The Virginia Bar suspended Moseley’s law license in 2009, after a court found that he’d made frivolous discovery requests and had later made false statements about the judge in the case, among other infractions. Moseley’s license was suspended by the Virginia Bar again in 2019 for failing to comply with a subpoena. In 2020, a state judge faulted Moseley for, among other things, appearing “before the state court while his license to practice law was suspended.” After Moseley failed to show up at an August 2021 hearing, another judge ordered him jailed for six days.

Moseley’s disbarment in April of this year resulted from his alleged violation of billing rules. He deposited a client’s up-front payment for legal services in a personal account, he acknowledged in an interview this week. He also allegedly obstructed the bar’s investigation into the matter. Moseley told me that his bank had closed a trust account he had set up for client payments, forcing him to deposit his client’s payment into his personal account, a practice the Virginia bar prohibits. Moseley argued the bar failed to make allowances for situations like his, noting that he “had no other place to put” the funds. He also said he had “earned the fees.”

“The bar is being dishonest,” Moseley added. He said he is appealing the ruling.

Moseley minimized his past disciplinary issues, describing them as “administrative” actions related to his aggressive advocacy for clients.

“I do not think it is unusual to have run-ins unless you are completely not doing your job at all,” he said. “People will tell you that if you if don’t have bar complaints, you’re not doing your job.”

While defending Kelly Meggs, Moseley collaborated on multiple motions with Bradford Geyer, an attorney for Harrelson. Moseley said that Defending the Republic is also paying for Geyer to represent Harrelson. Geyer told me that it’s “none of your fucking business” who pays for Harrelson’s defense.

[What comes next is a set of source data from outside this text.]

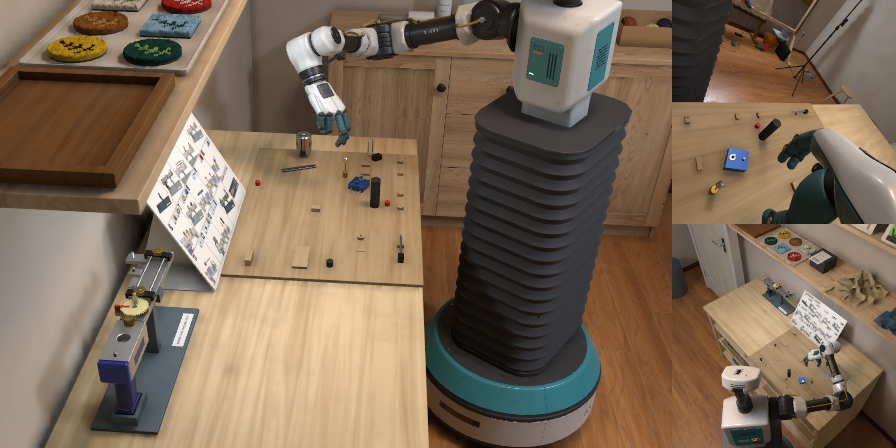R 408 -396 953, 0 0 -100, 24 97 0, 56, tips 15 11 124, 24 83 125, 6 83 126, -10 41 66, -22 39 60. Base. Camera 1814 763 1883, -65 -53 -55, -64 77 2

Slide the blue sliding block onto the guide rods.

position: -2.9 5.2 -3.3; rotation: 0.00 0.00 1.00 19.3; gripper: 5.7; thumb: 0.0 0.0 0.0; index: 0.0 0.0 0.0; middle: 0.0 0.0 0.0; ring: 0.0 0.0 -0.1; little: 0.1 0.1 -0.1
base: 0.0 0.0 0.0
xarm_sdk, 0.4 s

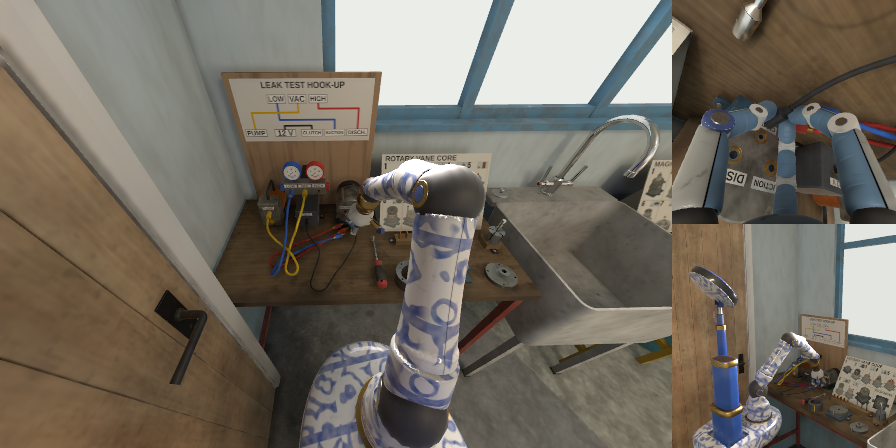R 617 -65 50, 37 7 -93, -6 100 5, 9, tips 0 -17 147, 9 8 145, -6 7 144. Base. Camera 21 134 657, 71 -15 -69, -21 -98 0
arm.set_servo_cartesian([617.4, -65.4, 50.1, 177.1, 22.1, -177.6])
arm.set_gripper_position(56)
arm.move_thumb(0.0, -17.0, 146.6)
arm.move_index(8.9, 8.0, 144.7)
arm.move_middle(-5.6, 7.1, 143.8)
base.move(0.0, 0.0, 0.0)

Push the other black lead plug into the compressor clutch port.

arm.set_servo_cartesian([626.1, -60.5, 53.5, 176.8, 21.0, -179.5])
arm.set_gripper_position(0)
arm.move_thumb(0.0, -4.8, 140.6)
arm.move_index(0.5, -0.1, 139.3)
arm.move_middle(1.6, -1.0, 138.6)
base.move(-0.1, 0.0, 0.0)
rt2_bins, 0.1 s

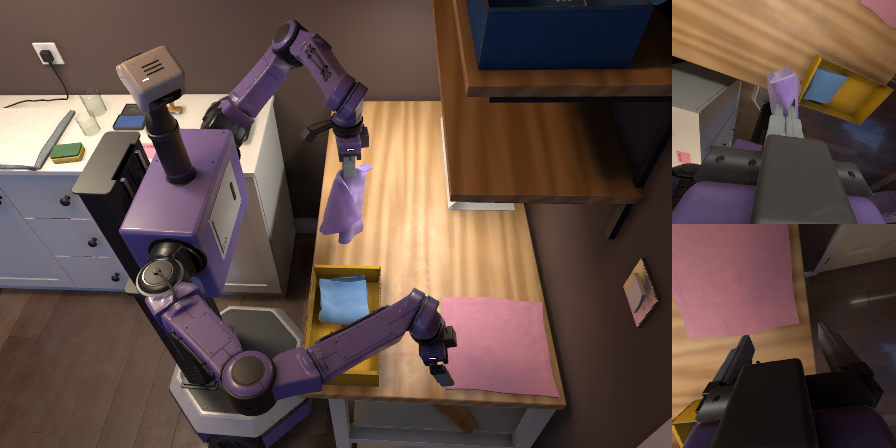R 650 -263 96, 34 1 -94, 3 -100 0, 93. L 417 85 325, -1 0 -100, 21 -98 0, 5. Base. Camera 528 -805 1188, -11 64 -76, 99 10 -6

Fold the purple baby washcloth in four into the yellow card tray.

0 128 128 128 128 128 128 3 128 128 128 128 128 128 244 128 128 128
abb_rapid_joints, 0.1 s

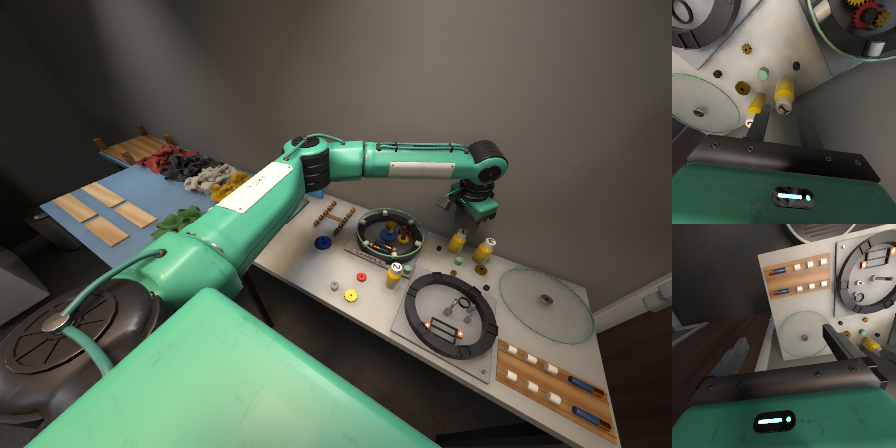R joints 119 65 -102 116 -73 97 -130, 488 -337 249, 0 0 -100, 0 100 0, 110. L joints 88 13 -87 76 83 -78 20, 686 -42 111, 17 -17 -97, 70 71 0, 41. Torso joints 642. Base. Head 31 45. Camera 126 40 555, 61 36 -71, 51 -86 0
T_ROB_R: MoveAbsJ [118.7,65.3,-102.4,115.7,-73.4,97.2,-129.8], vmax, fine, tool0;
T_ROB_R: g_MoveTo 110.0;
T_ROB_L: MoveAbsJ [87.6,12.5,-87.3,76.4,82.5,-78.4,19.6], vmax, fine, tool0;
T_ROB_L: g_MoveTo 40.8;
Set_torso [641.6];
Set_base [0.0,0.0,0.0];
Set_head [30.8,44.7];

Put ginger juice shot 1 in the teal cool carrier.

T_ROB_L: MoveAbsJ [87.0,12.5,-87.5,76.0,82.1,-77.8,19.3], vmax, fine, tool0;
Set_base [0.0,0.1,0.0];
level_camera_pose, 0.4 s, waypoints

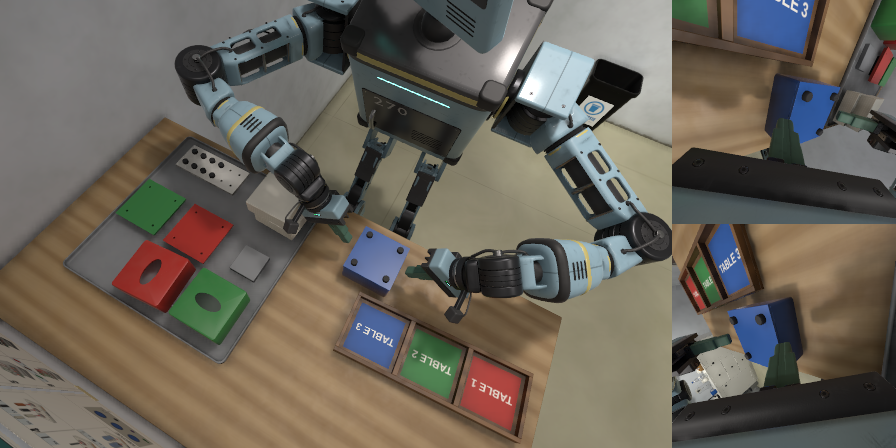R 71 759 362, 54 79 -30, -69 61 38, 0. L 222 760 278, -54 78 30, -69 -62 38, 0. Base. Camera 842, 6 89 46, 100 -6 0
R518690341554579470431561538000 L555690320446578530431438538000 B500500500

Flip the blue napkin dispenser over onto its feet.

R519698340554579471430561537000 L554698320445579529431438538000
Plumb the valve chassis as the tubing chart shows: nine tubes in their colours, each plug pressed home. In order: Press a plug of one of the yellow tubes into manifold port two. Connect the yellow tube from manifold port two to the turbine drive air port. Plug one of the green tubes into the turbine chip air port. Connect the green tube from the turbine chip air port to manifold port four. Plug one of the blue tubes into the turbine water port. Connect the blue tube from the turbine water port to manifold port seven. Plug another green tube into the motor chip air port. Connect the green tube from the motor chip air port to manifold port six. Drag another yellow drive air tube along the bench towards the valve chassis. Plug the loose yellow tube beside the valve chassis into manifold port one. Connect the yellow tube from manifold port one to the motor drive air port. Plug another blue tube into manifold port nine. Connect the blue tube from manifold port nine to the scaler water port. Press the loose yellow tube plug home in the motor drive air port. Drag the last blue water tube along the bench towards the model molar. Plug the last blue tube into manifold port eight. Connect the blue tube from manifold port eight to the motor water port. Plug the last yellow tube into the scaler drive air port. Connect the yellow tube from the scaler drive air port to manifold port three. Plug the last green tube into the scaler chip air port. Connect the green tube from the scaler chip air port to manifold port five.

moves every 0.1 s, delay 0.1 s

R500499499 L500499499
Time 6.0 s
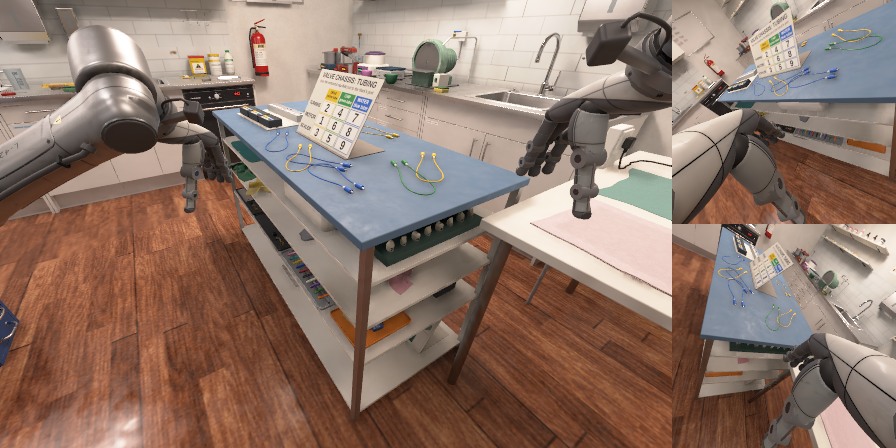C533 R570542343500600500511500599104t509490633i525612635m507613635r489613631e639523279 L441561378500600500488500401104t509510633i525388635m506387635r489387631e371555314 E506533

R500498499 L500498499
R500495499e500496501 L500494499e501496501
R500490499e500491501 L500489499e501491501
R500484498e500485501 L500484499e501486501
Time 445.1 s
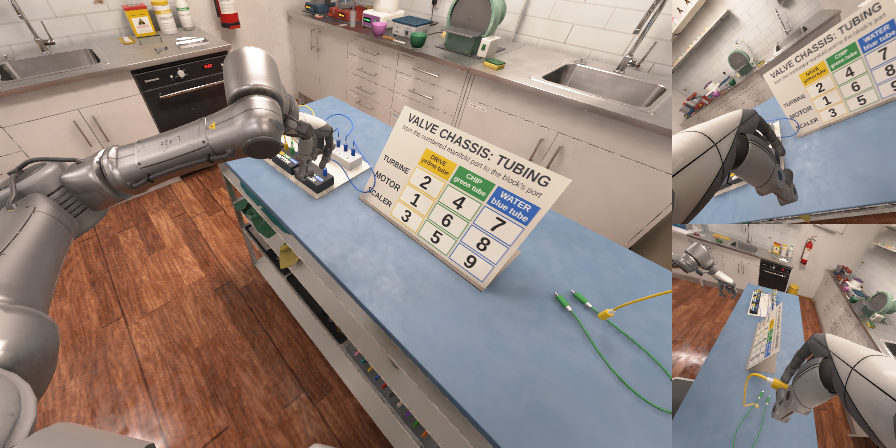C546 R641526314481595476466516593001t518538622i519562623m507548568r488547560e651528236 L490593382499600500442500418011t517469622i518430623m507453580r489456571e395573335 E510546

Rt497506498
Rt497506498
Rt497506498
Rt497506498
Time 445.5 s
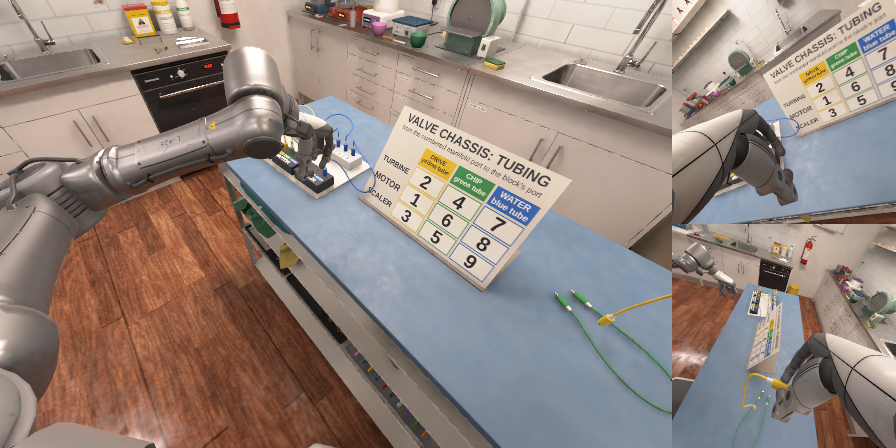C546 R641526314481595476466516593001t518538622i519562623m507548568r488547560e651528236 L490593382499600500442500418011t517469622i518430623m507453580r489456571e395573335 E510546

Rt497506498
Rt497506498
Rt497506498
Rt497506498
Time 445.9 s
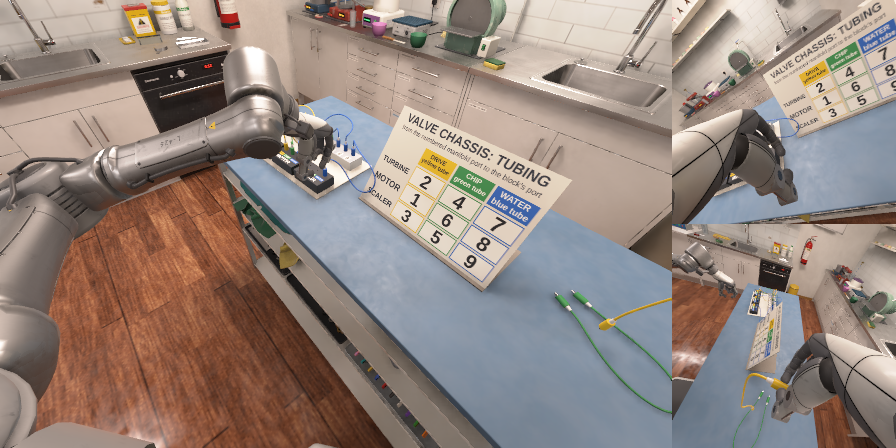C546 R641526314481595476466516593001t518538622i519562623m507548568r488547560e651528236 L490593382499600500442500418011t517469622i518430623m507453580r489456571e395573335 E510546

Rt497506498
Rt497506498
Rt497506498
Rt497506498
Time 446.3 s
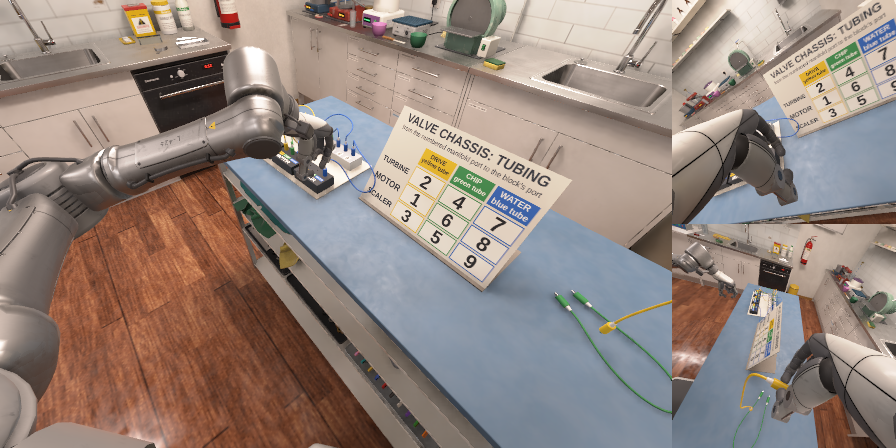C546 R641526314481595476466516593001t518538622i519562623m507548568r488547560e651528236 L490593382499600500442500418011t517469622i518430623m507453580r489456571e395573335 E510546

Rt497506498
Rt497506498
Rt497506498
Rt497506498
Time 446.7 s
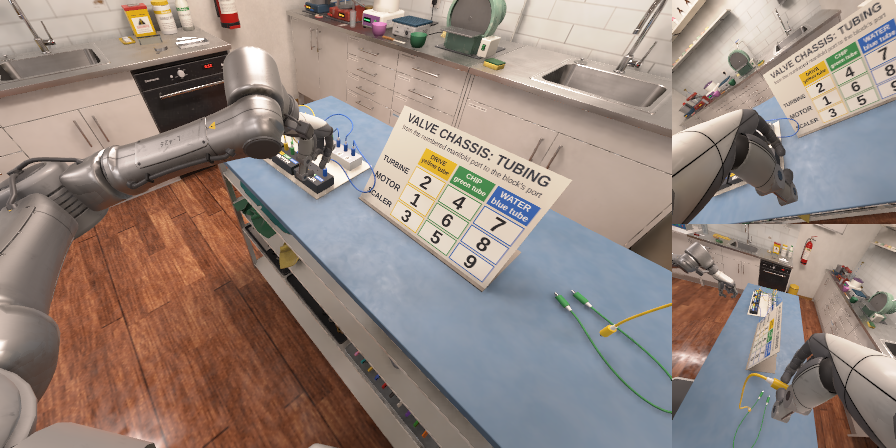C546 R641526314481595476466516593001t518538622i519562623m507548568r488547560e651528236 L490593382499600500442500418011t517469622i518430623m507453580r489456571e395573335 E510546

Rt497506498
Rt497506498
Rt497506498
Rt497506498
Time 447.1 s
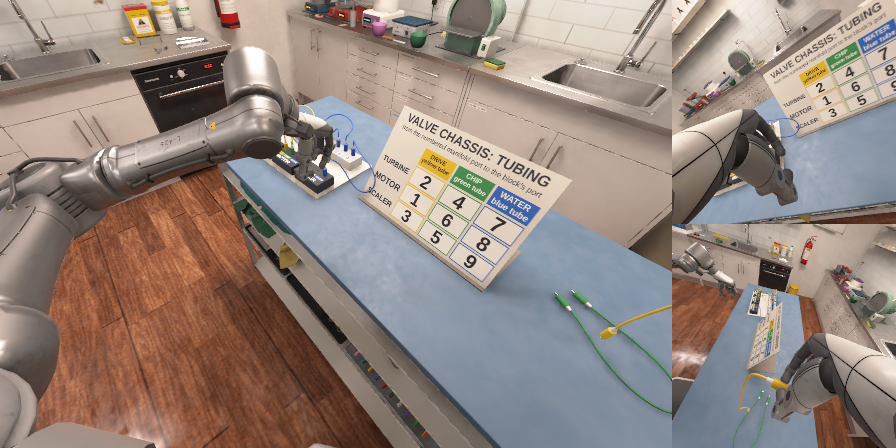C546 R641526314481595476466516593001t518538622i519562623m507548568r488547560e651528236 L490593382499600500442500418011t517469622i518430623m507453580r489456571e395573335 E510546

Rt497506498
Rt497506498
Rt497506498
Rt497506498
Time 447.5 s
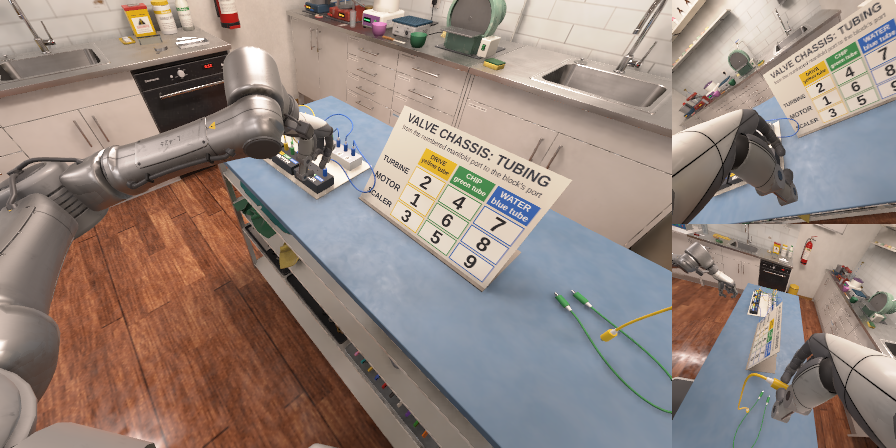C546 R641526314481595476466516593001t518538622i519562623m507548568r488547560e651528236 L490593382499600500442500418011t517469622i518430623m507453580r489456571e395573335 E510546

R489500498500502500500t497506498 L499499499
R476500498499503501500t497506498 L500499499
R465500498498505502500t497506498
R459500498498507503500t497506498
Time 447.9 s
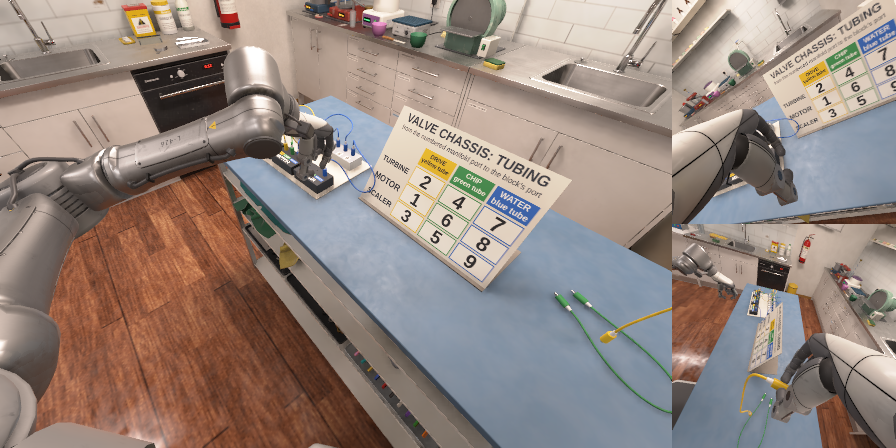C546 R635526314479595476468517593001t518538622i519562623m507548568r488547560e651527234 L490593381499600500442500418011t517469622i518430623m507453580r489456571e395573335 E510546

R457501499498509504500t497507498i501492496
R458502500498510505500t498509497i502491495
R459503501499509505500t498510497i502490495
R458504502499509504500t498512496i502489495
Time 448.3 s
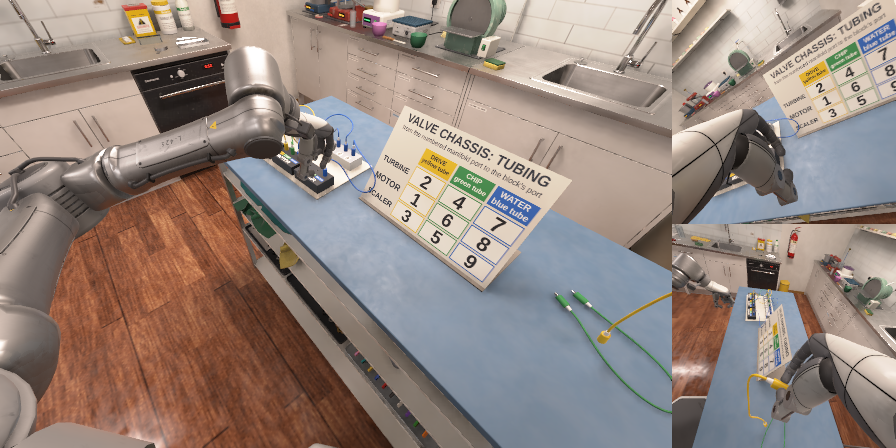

The filings the two attorneys have worked on together include assertions that Kelly Meggs and Harrelson—who were both denied bail and are jailed while awaiting trial—face efforts “to force them to receive” Covid vaccines. Both men have declined vaccination. Meggs cites an unspecified medical reason. Harrelson asserts a religious objection. In a November motion asking federal Judge Amit Mehta to allow them to exceed a page limit to advance their arguments, the attorneys offered an outline that listed prospective sections, including: “C19 Conspiracy Structure” and “SCOTUS Could Not Have Foreseen the Holocaust.”

Moseley and Geyer’s efforts drew a rebuke from Mehta, who told them in an order that “the court will not allow this case to become a forum for bombastic arguments” or “propagating fringe views about COVID-19.” Mehta also pointed out that “the D.C. Department of Corrections does not require any person held there to accept a COVID-19 vaccine.” A few weeks later, the two lawyers filed a motion that, with appendices, ran to more than 600 pages and that compared Covid vaccines to the Nazis’ forced medical experiments on Jews.

In a May 5 filing, Geyer asked prosecutors for evidence related to around 80 people he called “suspicious actors” that, he said, might have been “government agents” who entrapped or “frame[d] Oath Keepers on January 6.

Geyer told me that he believes all his filings are necessary to defend Harrelson, who he said “is totally innocent.”